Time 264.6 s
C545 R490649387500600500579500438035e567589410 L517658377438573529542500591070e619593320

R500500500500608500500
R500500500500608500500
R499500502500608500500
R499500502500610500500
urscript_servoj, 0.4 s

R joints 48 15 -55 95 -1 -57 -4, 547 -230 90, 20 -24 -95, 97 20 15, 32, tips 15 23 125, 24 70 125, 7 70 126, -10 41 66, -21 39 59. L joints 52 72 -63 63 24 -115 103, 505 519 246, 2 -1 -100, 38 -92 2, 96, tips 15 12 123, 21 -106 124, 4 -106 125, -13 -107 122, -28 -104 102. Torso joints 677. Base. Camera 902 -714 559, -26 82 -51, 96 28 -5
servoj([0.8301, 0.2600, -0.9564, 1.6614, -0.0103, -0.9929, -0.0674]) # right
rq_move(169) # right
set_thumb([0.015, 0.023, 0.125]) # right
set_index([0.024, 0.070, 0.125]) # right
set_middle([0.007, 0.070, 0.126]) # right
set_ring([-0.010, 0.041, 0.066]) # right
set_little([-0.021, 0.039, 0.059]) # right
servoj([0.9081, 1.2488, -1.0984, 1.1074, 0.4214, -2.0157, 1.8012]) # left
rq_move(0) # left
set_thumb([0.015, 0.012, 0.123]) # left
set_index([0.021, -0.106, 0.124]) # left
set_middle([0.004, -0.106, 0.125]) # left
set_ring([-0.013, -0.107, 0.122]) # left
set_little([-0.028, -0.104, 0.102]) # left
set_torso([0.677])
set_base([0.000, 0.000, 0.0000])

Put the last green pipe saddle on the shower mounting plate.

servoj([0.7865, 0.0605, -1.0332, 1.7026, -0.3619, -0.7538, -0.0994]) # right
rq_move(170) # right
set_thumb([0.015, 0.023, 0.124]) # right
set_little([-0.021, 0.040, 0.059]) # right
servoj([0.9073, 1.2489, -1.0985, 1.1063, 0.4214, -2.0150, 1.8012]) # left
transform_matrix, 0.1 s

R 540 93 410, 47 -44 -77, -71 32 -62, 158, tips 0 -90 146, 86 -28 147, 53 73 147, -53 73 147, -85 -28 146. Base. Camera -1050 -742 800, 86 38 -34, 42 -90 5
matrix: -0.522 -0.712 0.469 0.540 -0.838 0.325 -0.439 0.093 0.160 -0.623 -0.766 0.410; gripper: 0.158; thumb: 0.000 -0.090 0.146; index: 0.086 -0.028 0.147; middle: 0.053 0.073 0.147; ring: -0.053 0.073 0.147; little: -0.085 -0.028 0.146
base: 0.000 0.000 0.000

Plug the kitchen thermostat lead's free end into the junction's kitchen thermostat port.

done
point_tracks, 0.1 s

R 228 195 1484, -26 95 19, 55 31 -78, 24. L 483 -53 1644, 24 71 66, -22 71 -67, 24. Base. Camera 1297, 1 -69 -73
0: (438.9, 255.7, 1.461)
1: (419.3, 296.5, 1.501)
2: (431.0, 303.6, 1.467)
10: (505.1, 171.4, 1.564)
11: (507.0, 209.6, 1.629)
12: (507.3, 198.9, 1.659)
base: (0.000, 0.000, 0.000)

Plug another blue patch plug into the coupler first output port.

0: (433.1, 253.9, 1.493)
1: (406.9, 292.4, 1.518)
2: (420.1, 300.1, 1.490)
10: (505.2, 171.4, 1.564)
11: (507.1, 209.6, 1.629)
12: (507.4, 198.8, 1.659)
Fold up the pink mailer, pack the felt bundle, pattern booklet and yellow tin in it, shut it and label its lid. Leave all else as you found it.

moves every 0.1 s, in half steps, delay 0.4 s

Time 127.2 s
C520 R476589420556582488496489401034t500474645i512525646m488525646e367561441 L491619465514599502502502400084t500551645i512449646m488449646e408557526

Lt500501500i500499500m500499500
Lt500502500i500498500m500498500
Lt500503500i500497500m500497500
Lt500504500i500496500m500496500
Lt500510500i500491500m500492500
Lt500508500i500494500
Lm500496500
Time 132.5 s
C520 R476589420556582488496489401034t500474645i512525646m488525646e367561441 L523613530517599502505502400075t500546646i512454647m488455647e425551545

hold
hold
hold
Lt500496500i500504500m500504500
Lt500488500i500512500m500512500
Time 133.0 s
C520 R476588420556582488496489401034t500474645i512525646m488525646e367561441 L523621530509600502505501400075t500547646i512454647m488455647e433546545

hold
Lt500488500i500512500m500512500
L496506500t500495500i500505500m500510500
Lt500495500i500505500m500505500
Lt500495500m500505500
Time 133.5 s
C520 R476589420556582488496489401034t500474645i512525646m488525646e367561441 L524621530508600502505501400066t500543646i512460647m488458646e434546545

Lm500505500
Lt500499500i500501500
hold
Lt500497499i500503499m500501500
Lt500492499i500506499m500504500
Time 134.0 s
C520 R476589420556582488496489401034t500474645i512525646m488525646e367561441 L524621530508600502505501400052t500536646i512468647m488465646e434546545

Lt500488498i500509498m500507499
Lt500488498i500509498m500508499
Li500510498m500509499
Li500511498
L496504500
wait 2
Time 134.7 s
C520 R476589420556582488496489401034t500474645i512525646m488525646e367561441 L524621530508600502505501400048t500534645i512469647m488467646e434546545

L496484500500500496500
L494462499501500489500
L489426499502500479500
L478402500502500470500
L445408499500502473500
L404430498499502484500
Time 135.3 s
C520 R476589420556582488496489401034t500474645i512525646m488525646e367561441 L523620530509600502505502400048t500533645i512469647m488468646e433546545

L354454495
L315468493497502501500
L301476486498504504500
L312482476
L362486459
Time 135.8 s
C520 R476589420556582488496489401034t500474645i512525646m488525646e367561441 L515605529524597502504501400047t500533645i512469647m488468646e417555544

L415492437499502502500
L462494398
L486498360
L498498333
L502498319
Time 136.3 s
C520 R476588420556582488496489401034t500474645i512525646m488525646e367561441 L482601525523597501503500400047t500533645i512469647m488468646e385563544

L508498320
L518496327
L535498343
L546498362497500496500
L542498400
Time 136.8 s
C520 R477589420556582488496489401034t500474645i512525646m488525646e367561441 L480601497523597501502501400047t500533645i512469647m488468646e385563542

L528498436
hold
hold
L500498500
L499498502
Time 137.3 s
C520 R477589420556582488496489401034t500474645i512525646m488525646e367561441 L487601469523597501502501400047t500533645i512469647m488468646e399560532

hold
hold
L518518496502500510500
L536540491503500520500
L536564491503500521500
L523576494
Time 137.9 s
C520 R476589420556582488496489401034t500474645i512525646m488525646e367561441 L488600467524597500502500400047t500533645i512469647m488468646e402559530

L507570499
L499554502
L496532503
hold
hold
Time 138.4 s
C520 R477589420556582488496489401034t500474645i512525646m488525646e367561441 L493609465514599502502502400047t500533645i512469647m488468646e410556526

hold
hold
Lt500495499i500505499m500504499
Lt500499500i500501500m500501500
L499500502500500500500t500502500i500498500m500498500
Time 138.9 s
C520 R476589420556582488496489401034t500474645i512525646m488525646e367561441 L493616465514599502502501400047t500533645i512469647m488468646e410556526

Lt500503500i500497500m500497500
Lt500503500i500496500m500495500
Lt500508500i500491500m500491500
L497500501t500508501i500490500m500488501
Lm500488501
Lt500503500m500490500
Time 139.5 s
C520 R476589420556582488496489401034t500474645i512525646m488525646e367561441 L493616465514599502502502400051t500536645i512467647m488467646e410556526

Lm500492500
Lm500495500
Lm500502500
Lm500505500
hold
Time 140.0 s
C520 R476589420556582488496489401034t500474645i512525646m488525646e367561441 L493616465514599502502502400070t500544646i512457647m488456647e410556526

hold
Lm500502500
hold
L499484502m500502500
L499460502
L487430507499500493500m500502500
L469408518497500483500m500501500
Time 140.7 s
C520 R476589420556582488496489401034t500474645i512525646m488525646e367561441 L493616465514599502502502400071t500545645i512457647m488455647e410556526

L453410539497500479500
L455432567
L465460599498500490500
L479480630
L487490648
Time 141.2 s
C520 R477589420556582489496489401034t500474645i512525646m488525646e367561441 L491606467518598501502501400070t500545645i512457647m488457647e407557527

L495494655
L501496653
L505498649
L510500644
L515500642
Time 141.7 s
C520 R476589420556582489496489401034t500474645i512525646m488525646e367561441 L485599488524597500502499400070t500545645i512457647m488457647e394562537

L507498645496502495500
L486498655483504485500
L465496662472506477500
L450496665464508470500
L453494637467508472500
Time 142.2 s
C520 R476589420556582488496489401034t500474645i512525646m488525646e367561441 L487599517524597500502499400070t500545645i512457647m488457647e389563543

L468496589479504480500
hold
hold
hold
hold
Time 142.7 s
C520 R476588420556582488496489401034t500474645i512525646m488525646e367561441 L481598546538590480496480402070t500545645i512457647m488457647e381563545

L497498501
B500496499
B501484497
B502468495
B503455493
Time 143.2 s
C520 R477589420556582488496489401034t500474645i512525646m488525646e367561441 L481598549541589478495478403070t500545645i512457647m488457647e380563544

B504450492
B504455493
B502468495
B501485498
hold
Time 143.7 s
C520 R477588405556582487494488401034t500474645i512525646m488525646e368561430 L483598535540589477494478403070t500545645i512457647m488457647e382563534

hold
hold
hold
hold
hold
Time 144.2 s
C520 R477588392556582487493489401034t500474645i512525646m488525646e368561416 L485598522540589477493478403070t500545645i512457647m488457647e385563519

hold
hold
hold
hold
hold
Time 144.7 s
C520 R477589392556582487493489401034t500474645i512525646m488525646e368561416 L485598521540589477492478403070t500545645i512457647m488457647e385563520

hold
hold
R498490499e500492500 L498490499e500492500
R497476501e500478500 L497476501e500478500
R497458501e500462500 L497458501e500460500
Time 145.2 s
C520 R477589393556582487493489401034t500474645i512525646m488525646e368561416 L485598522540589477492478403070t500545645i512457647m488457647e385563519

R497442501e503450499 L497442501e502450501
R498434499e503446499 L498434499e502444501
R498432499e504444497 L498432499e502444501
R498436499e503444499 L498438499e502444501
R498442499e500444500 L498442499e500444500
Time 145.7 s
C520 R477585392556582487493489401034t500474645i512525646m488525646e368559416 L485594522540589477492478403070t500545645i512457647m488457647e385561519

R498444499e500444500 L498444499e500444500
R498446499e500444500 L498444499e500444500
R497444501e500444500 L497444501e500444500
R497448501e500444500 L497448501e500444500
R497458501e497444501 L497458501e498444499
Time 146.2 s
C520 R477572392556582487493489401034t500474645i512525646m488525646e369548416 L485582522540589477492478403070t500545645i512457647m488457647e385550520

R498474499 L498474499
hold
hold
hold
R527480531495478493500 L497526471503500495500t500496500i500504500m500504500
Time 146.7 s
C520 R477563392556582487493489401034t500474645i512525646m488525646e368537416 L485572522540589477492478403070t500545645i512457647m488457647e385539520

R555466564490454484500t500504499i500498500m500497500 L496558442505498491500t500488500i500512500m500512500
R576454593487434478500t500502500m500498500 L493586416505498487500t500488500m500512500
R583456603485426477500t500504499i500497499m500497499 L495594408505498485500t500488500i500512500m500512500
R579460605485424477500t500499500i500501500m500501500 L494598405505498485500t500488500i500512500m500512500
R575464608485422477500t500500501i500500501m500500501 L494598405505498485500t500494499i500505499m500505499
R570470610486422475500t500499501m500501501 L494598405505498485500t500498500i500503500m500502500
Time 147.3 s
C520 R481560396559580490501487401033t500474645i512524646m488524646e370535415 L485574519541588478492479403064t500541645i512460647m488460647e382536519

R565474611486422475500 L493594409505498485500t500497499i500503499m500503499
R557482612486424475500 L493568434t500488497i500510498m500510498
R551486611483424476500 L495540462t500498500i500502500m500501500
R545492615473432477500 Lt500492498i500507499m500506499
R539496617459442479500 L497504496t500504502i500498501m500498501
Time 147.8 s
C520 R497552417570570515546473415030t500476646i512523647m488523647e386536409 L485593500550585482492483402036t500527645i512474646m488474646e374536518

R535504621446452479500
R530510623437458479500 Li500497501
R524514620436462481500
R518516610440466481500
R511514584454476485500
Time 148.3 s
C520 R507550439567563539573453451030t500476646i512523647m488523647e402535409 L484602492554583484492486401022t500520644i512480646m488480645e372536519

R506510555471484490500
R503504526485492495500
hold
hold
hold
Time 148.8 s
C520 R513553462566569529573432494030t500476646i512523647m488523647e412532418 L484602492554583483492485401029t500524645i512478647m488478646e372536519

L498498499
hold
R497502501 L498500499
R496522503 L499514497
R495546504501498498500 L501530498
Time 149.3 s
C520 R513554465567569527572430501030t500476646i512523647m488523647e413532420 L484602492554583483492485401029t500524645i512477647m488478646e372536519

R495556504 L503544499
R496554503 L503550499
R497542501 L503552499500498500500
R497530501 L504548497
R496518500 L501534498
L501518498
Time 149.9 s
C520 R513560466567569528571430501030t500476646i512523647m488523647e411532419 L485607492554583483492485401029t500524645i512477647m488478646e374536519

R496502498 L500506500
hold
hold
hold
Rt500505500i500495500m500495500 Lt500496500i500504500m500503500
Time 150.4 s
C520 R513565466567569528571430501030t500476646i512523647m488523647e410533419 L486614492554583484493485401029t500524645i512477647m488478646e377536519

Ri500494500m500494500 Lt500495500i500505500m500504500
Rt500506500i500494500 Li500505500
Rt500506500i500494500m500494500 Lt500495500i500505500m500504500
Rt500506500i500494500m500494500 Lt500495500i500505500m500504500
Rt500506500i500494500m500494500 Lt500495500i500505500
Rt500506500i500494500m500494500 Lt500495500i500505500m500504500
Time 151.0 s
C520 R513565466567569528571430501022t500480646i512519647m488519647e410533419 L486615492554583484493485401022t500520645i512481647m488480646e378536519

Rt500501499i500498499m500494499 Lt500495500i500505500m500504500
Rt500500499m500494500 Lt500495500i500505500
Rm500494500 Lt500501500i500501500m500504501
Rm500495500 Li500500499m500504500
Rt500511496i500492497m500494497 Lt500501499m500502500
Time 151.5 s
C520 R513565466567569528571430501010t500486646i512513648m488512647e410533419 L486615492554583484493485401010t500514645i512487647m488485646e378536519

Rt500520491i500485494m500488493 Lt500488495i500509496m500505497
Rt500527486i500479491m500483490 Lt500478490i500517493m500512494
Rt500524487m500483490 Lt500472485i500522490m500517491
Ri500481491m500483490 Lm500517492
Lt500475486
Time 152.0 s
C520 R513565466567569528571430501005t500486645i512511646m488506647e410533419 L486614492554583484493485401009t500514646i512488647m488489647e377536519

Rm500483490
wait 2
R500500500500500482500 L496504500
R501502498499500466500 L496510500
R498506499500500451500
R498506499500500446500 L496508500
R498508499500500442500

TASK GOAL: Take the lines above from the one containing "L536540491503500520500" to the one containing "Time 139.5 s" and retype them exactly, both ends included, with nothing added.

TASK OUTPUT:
L536540491503500520500
L536564491503500521500
L523576494
Time 137.9 s
C520 R476589420556582488496489401034t500474645i512525646m488525646e367561441 L488600467524597500502500400047t500533645i512469647m488468646e402559530

L507570499
L499554502
L496532503
hold
hold
Time 138.4 s
C520 R477589420556582488496489401034t500474645i512525646m488525646e367561441 L493609465514599502502502400047t500533645i512469647m488468646e410556526

hold
hold
Lt500495499i500505499m500504499
Lt500499500i500501500m500501500
L499500502500500500500t500502500i500498500m500498500
Time 138.9 s
C520 R476589420556582488496489401034t500474645i512525646m488525646e367561441 L493616465514599502502501400047t500533645i512469647m488468646e410556526

Lt500503500i500497500m500497500
Lt500503500i500496500m500495500
Lt500508500i500491500m500491500
L497500501t500508501i500490500m500488501
Lm500488501
Lt500503500m500490500
Time 139.5 s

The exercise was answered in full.